Wenn die Doppelbrechung in allen Bildern auf die gleiche Weise gemessen wurde, berechnen Sie die normalisierte Doppelbrechung für jede Region, indem Sie die mittlere Doppelbrechungsintensität jeder Region durch ihre Fläche dividieren. Berechnen Sie für jeden Zeitpunkt die durchschnittliche normalisierte Doppelbrechung der beiden unverletzten Regionen, um einen Referenzpunkt für den unverletzten Muskel bereitzustellen. Um das Ausmaß der Muskelverletzung am ersten Tag nach der Verletzung zu bestimmen, dividieren Sie die normalisierte Doppelbrechung der Verletzungsregion durch die durchschnittliche normalisierte Doppelbrechung der unverletzten Regionen.
Um das Ausmaß der Muskelregeneration zu bestimmen, dividieren Sie die normalisierte Doppelbrechung der Verletzungsregion im Bild von drei Tagen nach der Verletzung durch die durchschnittliche normalisierte Intensität der unverletzten Regionen in diesem Stadium. Berechnen Sie schließlich den regenerativen Index, indem Sie den Wert für das Ausmaß der Muskelregeneration am dritten Tag nach der Verletzung durch den Wert für das Ausmaß der Muskelverletzung am ersten Tag nach der Verletzung dividieren. In dieser repräsentativen Analyse wurde ein Gelege von Embryonen aus einer Kreuzung zwischen zwei heterozygoten Lama2-Zebrafischen auf einen DNA-Extraktionschip übertragen und anschließend genotypisiert.

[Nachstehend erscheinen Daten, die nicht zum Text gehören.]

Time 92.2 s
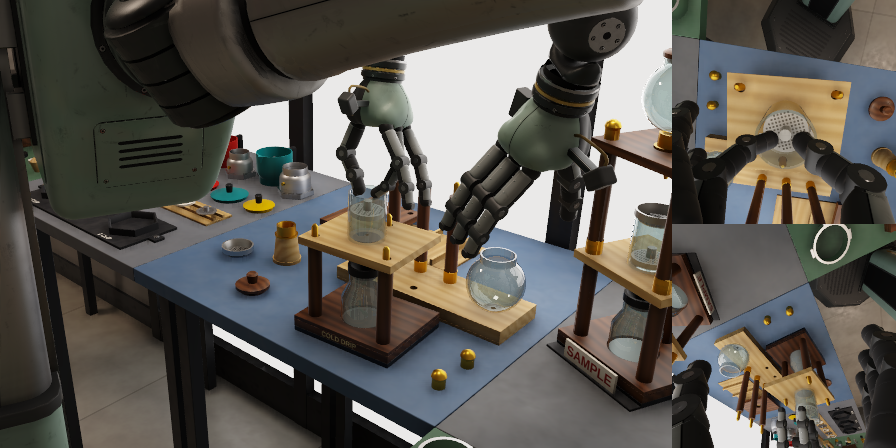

Während Muskelverletzungen am ersten Tag nach der Verletzung zu einer Verringerung der Doppelbrechungsintensität führen, führt die erfolgreiche Regeneration des Muskels zu einer erhöhten Doppelbrechung innerhalb derselben Region. Es ist auch bemerkenswert, dass, während Wildtyplarven aufgrund einer normalen Muskelstrukturierung eine gleichmäßige Doppelbrechungsintensität aufweisen, die Doppelbrechungsintensität im Muskel von Lama2-Knockout-Larven ungleichmäßig und sehr sporadisch ist, wahrscheinlich aufgrund einer verminderten Muskelintegrität. Wie beobachtet, zeigen sowohl Wildtyp- als auch Lama2-defiziente Larven eine signifikant erhöhte Doppelbrechungsintensität in der Wundstelle drei Tage nach der Verletzung im Vergleich zu einem Tag nach der Verletzung, was darauf hindeutet, dass sich der Muskel regeneriert hat.
Die Bestimmung des regenerativen Index zeigt, dass Lama2-defiziente Larven im Vergleich zu Wildtyptieren eine auffällige Zunahme der Muskelregeneration aufweisen. Während dieses Protokoll es uns ermöglicht, Veränderungen in der Regenerationsfähigkeit des Muskels in Modellen von Muskelerkrankungen zu identifizieren, müssen nachgeschaltete zelluläre und molekulare Analysen durchgeführt werden, um die Mechanismen zu identifizieren, die für die beobachteten Veränderungen verantwortlich sind. Mit dieser Methode konnten wir feststellen, wie eine beeinträchtigte Muskelstammzellfunktion und eine Beeinträchtigung der damit verbundenen Nischenelemente zur Pathogenese von Muskelerkrankungen beiträgt, so dass wir neue Krankheitsmechanismen identifizieren können.